El cazador se volvió echando una mirada de enojo, derramó el vino sobre la hierba y prosiguió su camino. No bien se hubo ido, el viejo cuervo les miró al rostro, y dijo:

-Yo he comido vuestra última torta; en recompensa os diré cómo podréis romper el hechizo. Antes de que se ponga el Sol, acercaos a los señores y decidles cómo os han tratado los mayordomos y cómo os mandaron a guardar puercos. Cuando veáis que os escuchan, tomadles las palas de madera y guardadlas, si podéis, hasta que se haya puesto el Sol.

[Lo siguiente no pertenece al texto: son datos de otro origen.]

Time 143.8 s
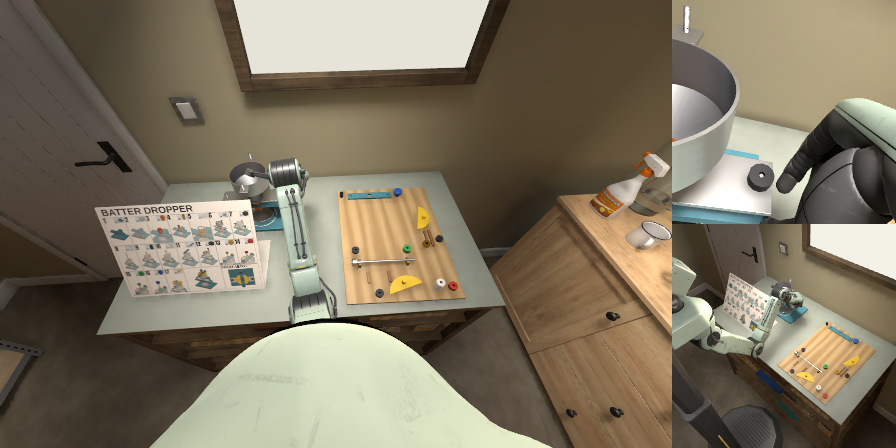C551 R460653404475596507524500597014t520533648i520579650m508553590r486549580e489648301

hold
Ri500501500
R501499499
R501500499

Rondabosques y Amaflores dieron las gracias al cuervo, y, corriendo, se acercaron a sus padres y les dijeron lo que les había aconsejado el cuervo. Mientras los niños referían cómo se les había obligado a dormir en el pajar y forzado a guardar puercos, los señores continuaron con más lentitud su trabajo, hasta que llegaron a dejar sus palas. Entonces Rondabosques, tomando la do su padre, corrió a arrojarla al río, y lo propio hizo Amaflores con la del suyo. En aquel momento, desapareció el Sol tras las encinas de Occidente, y los señores quedaron de pie, mirando, como si acabaran de despertar de un sueño, el bosque, el cielo y a sus hijos.

Rondabosques y Amaflores volvieron contentísimos a sus casas con sus padres. Obligaron a Agarrafuerte y a Sin-blanca a dejar los vestidos de seda y a salir de los mejores aposentos, que quedaron nuevamente para los hijos de los señores, y los perversos mayordomos, con sus groseros hijos, fueron enviados a guardar puercos, que era el lugar indicado para ellos. Por lo que a Rondabosques y a Amaflores se refiere, no sufrieron en adelante más contratiempos, y cuando tuvieron edad para ello, se casaron y heredaron los castillos y las tierras de sus padres. No se olvidaron de la solitaria señora Mangasverdes, pues, según se supo en todo el Oriente, así ella como su enano Rincón pasaron con ellos en lo sucesivo todas las fiestas de Navidad, y éstos, por su parte, fueron todos los veranos a vivir con la dama en la gran encina del bosque.